И тут же, повернувшись к Кентропу, скомандовал:
— Берите 12 человек и туда! Быстро! И поосторожнее там, ни к чему зря терять людей. Гранаты с собой возьмите! И санитара — Дойчмана — тоже!
— Какая свинья! — в ярости пробормотал Шванеке. — Дрянь паршивая!
Встав на колени, он стал стрелять по двум петлявшим как зайцы, удалявшимся темным фигуркам, то исчезавшим за кустами, то вновь появлявшимся. В конце концов они растворились во тьме.
Михаил, тяжело дыша, бежал за ловко маневрировавшим среди низких деревьев Тартюхиным. Злобное тарахтенье немецкого автомата вселяло страх. Упругие ветви кустарника царапали в кровь лицо, но он, невзирая на них, мчался вперед, пока, споткнувшись обо что-то, не упал лицом в снег.
— Бог ты мой, ну и дела!
Низкорослый азиат молчал. Разорвав зубами индивидуальный пакет, он стал перевязывать левую руку. Михаил недоверчиво взглянул на него:
— Тебя что, зацепило?
Тартюхин, гневно прищурившись, продолжал молчать. Наскоро перевязав руку, он не обращал внимания на постепенно охватывавшую всю руку до плеча боль. Гнев бушевал в нем словно лесной пожар.

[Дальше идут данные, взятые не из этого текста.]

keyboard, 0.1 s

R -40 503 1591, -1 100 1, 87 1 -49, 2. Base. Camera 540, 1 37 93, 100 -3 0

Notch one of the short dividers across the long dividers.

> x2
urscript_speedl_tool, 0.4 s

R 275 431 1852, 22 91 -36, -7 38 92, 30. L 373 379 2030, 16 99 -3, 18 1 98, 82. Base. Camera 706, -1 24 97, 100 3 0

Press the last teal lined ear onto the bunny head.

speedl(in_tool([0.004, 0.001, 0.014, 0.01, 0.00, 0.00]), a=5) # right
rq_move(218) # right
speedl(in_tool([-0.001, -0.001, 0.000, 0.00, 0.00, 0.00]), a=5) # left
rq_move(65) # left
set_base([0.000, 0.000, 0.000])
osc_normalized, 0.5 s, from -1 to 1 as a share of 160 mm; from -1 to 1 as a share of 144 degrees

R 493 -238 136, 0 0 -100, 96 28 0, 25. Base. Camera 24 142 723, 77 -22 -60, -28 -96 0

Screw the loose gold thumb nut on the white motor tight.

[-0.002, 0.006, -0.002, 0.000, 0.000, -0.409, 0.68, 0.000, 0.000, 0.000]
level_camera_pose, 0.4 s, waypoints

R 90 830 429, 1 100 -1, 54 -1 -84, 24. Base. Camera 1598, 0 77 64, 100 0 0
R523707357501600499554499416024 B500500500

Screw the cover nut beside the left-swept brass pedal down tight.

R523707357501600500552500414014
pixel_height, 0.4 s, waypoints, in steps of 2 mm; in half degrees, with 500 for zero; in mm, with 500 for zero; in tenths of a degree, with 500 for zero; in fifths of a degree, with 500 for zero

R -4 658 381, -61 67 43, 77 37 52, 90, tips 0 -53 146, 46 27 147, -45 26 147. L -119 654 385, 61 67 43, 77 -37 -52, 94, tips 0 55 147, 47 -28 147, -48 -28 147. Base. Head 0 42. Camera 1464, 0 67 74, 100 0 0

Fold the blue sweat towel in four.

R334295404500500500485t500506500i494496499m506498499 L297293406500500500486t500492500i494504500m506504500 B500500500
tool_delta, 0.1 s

— Я его убью! — сквозь стиснутые зубы наконец прошипел он. — Он первый, кто ранил меня. Понимаешь, первый! И покоя мне не знать до тех пор, пока он по земле ходит. Либо он меня прикончит, либо я его!
— Как мне кажется, вы уже давно нигде не были. Или я ошибаюсь? — произнес доктор Кукиль.

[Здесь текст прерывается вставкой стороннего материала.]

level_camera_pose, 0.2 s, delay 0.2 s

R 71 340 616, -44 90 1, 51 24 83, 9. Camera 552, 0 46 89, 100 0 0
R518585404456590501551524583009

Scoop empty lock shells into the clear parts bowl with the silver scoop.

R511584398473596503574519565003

— Нет, не ошибаетесь, — ответила Юлия.
— О, тогда вам наверняка понравится, если мы… Словом, вы знаете боснийский погребок?
— Нет.
— Небольшой, но весьма уютный, — непринужденно болтал доктор Кукиль, управляя машиной в оскудевшем транспортном потоке. — Я заказал там столик, подумал, что вам вряд ли придется по душе ужинать в каком-нибудь огромном, как дворец, ресторане, где сплошь военные. Я не заблуждаюсь?
Юлия кивнула.
— Я довольно хорошо знаю владельца этого погребка. Можно сказать, мы с ним друзья. Насколько это возможно с владельцем заведения. Похоже, у него недурные связи — что и говорить: уроженец Балкан. У него есть даже то, чего днем с огнем не найдешь, и там, где вращаются, так сказать, «самые-самые». Естественно, для лучших друзей. Увидите, каков оригинал этот человек.

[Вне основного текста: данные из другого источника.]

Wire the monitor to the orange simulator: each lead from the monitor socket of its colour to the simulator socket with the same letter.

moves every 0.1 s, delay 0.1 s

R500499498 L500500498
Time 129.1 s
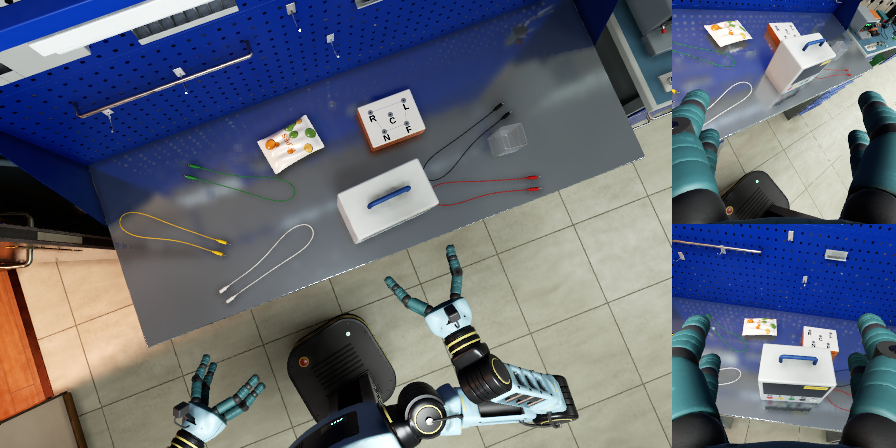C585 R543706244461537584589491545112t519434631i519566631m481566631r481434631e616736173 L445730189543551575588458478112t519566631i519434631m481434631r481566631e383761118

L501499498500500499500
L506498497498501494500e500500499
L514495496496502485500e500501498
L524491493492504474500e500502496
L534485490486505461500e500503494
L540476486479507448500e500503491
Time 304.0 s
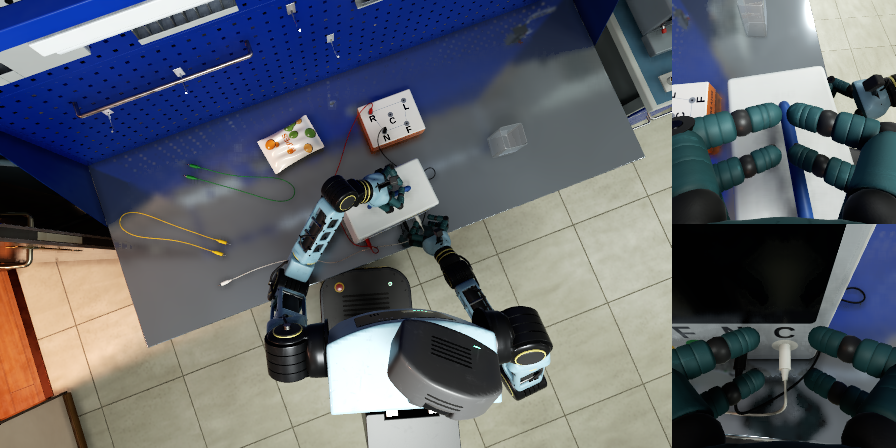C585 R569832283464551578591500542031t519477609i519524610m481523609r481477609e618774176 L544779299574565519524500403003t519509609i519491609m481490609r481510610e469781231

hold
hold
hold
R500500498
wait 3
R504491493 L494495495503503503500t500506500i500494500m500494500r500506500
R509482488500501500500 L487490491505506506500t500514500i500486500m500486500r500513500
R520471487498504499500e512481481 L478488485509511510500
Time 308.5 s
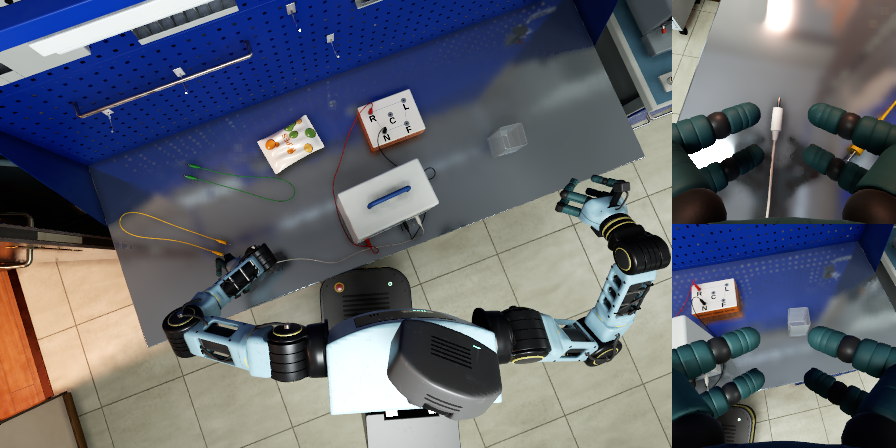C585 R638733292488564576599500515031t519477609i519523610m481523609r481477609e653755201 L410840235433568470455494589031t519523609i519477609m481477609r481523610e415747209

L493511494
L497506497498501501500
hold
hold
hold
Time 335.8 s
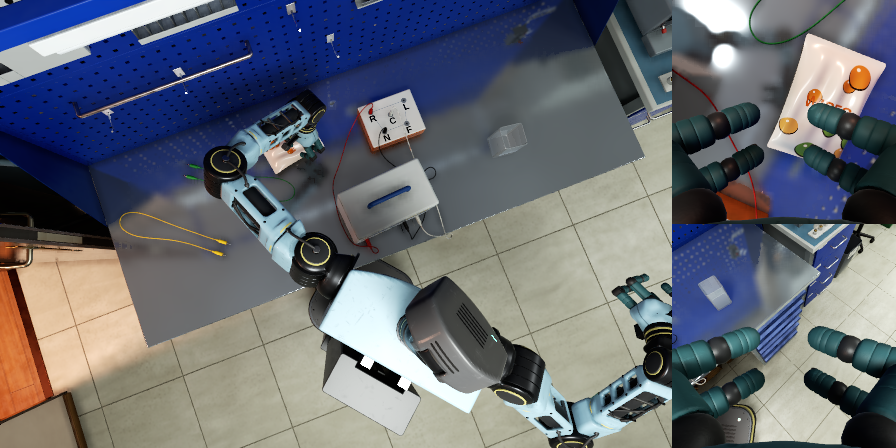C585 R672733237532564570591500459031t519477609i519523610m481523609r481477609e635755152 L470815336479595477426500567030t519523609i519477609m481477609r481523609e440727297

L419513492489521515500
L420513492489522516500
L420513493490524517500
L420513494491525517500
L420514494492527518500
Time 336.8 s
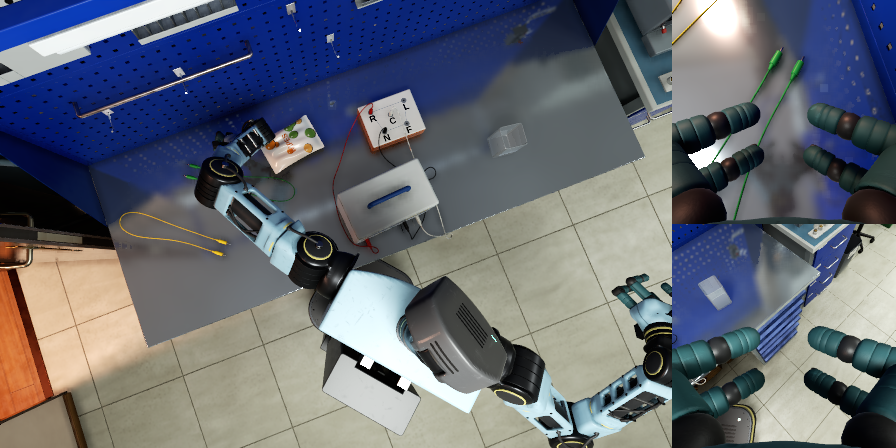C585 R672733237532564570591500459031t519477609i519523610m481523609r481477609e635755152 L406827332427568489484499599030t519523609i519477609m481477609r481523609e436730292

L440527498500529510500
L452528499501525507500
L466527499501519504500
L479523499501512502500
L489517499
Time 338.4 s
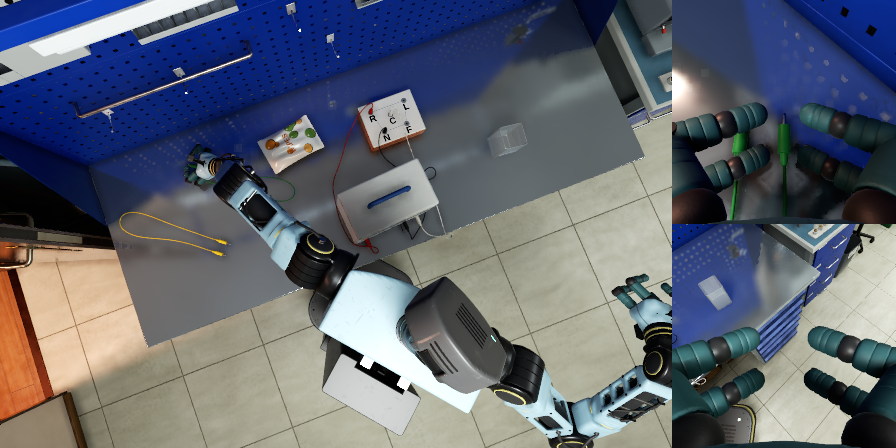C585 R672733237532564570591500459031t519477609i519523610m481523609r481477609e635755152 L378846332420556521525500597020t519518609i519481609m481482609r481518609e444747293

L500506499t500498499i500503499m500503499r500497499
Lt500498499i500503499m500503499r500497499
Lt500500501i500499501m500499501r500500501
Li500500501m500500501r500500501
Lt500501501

Слова легко слетали с языка доктора Кукиля, говорил он не слишком громко, но и не слишком тихо, ровно настолько отрегулировав силу звука, чтобы его речь не заглушал шум двигателя, и ничуть при этом не напрягаясь. Время от времени он поворачивался к Юлии и улыбался. На стеклах его очков мелькали синие сполохи ламп маскировочного уличного освещения.
Юлия сидела, прижавшись к дверце, вполуха слушая доктора Кукиля. Большую часть его болтовни она просто не воспринимала, словно привычный шум, вроде журчания ручья, если сидеть на его берегу достаточно долго. В последние дни доктор Кукиль почти беспрерывно названивал ей, иногда и по два раза на дню. Но не из-за главного. И каждый раз, когда в квартире раздавался резкий звонок, она думала: вот-вот, сейчас. За этим «сейчас» скрывалось ожидание того, что должно было произойти, что непременно произойдет, это могла быть весточка от Эрнста либо кто-нибудь от него. Или — более того — он сам. Юлия понимала всю тщетность ожиданий, иллюзий, надежд. Но что ей оставалось кроме них? Плохо, очень плохо, когда в тебе угасает последняя искорка надежды.